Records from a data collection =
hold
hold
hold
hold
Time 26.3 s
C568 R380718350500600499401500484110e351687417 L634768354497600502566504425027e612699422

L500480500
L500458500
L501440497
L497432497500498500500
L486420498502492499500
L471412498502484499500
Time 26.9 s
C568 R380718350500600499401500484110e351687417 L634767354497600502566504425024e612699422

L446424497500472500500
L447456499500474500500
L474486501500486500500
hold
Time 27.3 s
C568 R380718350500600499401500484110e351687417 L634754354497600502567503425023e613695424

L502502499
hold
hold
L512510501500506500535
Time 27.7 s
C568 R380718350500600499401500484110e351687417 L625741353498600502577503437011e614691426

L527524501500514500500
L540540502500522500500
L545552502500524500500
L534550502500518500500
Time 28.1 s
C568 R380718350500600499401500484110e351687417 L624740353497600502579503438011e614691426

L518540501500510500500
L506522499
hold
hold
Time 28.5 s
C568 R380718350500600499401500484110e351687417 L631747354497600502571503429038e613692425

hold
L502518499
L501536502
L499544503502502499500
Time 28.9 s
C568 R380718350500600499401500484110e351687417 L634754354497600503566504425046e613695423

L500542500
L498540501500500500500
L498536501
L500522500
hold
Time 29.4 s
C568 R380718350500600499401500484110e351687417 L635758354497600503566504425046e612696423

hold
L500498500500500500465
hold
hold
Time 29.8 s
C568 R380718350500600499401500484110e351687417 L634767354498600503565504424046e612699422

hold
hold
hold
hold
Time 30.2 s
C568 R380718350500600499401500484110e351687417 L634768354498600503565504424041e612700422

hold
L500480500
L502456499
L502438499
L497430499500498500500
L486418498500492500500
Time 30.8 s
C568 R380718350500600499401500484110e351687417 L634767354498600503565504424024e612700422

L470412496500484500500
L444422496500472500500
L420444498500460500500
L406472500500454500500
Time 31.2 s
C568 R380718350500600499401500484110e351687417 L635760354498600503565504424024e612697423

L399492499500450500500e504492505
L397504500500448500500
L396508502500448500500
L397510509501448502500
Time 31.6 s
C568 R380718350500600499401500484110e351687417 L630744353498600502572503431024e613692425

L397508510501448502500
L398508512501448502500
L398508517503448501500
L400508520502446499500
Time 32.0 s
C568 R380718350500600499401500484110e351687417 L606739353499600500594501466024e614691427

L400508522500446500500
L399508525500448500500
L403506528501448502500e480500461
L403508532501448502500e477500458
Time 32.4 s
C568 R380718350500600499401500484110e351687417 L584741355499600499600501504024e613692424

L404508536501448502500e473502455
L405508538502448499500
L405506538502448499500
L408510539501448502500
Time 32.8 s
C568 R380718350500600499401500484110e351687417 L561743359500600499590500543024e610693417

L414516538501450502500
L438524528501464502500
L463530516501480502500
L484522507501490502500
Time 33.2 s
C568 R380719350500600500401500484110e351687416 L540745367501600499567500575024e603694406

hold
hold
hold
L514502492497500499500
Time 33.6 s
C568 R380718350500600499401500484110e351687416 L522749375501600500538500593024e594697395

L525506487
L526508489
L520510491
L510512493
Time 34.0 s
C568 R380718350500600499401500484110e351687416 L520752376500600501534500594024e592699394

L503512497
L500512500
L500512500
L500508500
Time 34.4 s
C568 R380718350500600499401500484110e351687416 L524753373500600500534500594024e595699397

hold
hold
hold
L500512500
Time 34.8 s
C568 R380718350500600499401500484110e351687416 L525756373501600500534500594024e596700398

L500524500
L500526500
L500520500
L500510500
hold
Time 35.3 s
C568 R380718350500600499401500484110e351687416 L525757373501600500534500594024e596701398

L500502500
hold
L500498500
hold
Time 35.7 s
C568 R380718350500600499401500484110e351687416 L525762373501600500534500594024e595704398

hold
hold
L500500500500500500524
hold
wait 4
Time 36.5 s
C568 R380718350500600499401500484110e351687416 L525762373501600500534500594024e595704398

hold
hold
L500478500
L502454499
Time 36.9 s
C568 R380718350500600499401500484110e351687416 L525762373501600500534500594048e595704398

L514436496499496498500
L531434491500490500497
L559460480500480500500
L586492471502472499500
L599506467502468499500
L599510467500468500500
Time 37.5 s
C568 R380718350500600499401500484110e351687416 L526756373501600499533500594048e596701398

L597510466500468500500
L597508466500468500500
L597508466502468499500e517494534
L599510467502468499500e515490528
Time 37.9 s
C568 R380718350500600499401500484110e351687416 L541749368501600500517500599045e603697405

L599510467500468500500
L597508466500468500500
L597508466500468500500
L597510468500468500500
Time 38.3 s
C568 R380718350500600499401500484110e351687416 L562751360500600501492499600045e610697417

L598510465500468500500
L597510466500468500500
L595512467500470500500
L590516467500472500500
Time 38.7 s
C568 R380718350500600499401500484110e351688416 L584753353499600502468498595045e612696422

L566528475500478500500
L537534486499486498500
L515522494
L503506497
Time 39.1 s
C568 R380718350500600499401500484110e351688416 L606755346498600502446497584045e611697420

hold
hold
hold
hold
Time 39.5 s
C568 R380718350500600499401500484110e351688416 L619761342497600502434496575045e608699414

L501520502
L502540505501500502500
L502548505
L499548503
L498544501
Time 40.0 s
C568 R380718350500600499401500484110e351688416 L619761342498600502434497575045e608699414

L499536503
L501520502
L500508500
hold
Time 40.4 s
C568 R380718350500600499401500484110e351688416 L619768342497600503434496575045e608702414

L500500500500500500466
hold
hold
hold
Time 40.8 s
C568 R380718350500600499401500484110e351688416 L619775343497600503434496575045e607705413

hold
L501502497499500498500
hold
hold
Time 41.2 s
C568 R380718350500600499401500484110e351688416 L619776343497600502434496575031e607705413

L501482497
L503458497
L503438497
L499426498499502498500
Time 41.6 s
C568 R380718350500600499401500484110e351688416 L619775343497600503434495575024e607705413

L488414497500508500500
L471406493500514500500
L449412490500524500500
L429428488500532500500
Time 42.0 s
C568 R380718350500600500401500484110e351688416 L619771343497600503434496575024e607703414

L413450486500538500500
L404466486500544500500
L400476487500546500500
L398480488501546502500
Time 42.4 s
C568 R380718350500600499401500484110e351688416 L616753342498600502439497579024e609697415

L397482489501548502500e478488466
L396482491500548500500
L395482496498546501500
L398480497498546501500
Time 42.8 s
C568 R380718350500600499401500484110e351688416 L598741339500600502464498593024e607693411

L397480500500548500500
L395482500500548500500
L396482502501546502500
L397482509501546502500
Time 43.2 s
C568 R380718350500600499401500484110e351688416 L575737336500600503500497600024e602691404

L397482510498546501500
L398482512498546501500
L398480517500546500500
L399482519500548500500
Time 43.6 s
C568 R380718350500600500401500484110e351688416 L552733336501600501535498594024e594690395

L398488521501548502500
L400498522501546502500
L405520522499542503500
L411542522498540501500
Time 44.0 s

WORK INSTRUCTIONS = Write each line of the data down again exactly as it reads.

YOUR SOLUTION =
hold
hold
hold
hold
Time 26.3 s
C568 R380718350500600499401500484110e351687417 L634768354497600502566504425027e612699422

L500480500
L500458500
L501440497
L497432497500498500500
L486420498502492499500
L471412498502484499500
Time 26.9 s
C568 R380718350500600499401500484110e351687417 L634767354497600502566504425024e612699422

L446424497500472500500
L447456499500474500500
L474486501500486500500
hold
Time 27.3 s
C568 R380718350500600499401500484110e351687417 L634754354497600502567503425023e613695424

L502502499
hold
hold
L512510501500506500535
Time 27.7 s
C568 R380718350500600499401500484110e351687417 L625741353498600502577503437011e614691426

L527524501500514500500
L540540502500522500500
L545552502500524500500
L534550502500518500500
Time 28.1 s
C568 R380718350500600499401500484110e351687417 L624740353497600502579503438011e614691426

L518540501500510500500
L506522499
hold
hold
Time 28.5 s
C568 R380718350500600499401500484110e351687417 L631747354497600502571503429038e613692425

hold
L502518499
L501536502
L499544503502502499500
Time 28.9 s
C568 R380718350500600499401500484110e351687417 L634754354497600503566504425046e613695423

L500542500
L498540501500500500500
L498536501
L500522500
hold
Time 29.4 s
C568 R380718350500600499401500484110e351687417 L635758354497600503566504425046e612696423

hold
L500498500500500500465
hold
hold
Time 29.8 s
C568 R380718350500600499401500484110e351687417 L634767354498600503565504424046e612699422

hold
hold
hold
hold
Time 30.2 s
C568 R380718350500600499401500484110e351687417 L634768354498600503565504424041e612700422

hold
L500480500
L502456499
L502438499
L497430499500498500500
L486418498500492500500
Time 30.8 s
C568 R380718350500600499401500484110e351687417 L634767354498600503565504424024e612700422

L470412496500484500500
L444422496500472500500
L420444498500460500500
L406472500500454500500
Time 31.2 s
C568 R380718350500600499401500484110e351687417 L635760354498600503565504424024e612697423

L399492499500450500500e504492505
L397504500500448500500
L396508502500448500500
L397510509501448502500
Time 31.6 s
C568 R380718350500600499401500484110e351687417 L630744353498600502572503431024e613692425

L397508510501448502500
L398508512501448502500
L398508517503448501500
L400508520502446499500
Time 32.0 s
C568 R380718350500600499401500484110e351687417 L606739353499600500594501466024e614691427

L400508522500446500500
L399508525500448500500
L403506528501448502500e480500461
L403508532501448502500e477500458
Time 32.4 s
C568 R380718350500600499401500484110e351687417 L584741355499600499600501504024e613692424

L404508536501448502500e473502455
L405508538502448499500
L405506538502448499500
L408510539501448502500
Time 32.8 s
C568 R380718350500600499401500484110e351687417 L561743359500600499590500543024e610693417

L414516538501450502500
L438524528501464502500
L463530516501480502500
L484522507501490502500
Time 33.2 s
C568 R380719350500600500401500484110e351687416 L540745367501600499567500575024e603694406

hold
hold
hold
L514502492497500499500
Time 33.6 s
C568 R380718350500600499401500484110e351687416 L522749375501600500538500593024e594697395

L525506487
L526508489
L520510491
L510512493
Time 34.0 s
C568 R380718350500600499401500484110e351687416 L520752376500600501534500594024e592699394

L503512497
L500512500
L500512500
L500508500
Time 34.4 s
C568 R380718350500600499401500484110e351687416 L524753373500600500534500594024e595699397

hold
hold
hold
L500512500
Time 34.8 s
C568 R380718350500600499401500484110e351687416 L525756373501600500534500594024e596700398

L500524500
L500526500
L500520500
L500510500
hold
Time 35.3 s
C568 R380718350500600499401500484110e351687416 L525757373501600500534500594024e596701398

L500502500
hold
L500498500
hold
Time 35.7 s
C568 R380718350500600499401500484110e351687416 L525762373501600500534500594024e595704398

hold
hold
L500500500500500500524
hold
wait 4
Time 36.5 s
C568 R380718350500600499401500484110e351687416 L525762373501600500534500594024e595704398

hold
hold
L500478500
L502454499
Time 36.9 s
C568 R380718350500600499401500484110e351687416 L525762373501600500534500594048e595704398

L514436496499496498500
L531434491500490500497
L559460480500480500500
L586492471502472499500
L599506467502468499500
L599510467500468500500
Time 37.5 s
C568 R380718350500600499401500484110e351687416 L526756373501600499533500594048e596701398

L597510466500468500500
L597508466500468500500
L597508466502468499500e517494534
L599510467502468499500e515490528
Time 37.9 s
C568 R380718350500600499401500484110e351687416 L541749368501600500517500599045e603697405

L599510467500468500500
L597508466500468500500
L597508466500468500500
L597510468500468500500
Time 38.3 s
C568 R380718350500600499401500484110e351687416 L562751360500600501492499600045e610697417

L598510465500468500500
L597510466500468500500
L595512467500470500500
L590516467500472500500
Time 38.7 s
C568 R380718350500600499401500484110e351688416 L584753353499600502468498595045e612696422

L566528475500478500500
L537534486499486498500
L515522494
L503506497
Time 39.1 s
C568 R380718350500600499401500484110e351688416 L606755346498600502446497584045e611697420

hold
hold
hold
hold
Time 39.5 s
C568 R380718350500600499401500484110e351688416 L619761342497600502434496575045e608699414

L501520502
L502540505501500502500
L502548505
L499548503
L498544501
Time 40.0 s
C568 R380718350500600499401500484110e351688416 L619761342498600502434497575045e608699414

L499536503
L501520502
L500508500
hold
Time 40.4 s
C568 R380718350500600499401500484110e351688416 L619768342497600503434496575045e608702414

L500500500500500500466
hold
hold
hold
Time 40.8 s
C568 R380718350500600499401500484110e351688416 L619775343497600503434496575045e607705413

hold
L501502497499500498500
hold
hold
Time 41.2 s
C568 R380718350500600499401500484110e351688416 L619776343497600502434496575031e607705413

L501482497
L503458497
L503438497
L499426498499502498500
Time 41.6 s
C568 R380718350500600499401500484110e351688416 L619775343497600503434495575024e607705413

L488414497500508500500
L471406493500514500500
L449412490500524500500
L429428488500532500500
Time 42.0 s
C568 R380718350500600500401500484110e351688416 L619771343497600503434496575024e607703414

L413450486500538500500
L404466486500544500500
L400476487500546500500
L398480488501546502500
Time 42.4 s
C568 R380718350500600499401500484110e351688416 L616753342498600502439497579024e609697415

L397482489501548502500e478488466
L396482491500548500500
L395482496498546501500
L398480497498546501500
Time 42.8 s
C568 R380718350500600499401500484110e351688416 L598741339500600502464498593024e607693411

L397480500500548500500
L395482500500548500500
L396482502501546502500
L397482509501546502500
Time 43.2 s
C568 R380718350500600499401500484110e351688416 L575737336500600503500497600024e602691404

L397482510498546501500
L398482512498546501500
L398480517500546500500
L399482519500548500500
Time 43.6 s
C568 R380718350500600500401500484110e351688416 L552733336501600501535498594024e594690395

L398488521501548502500
L400498522501546502500
L405520522499542503500
L411542522498540501500
Time 44.0 s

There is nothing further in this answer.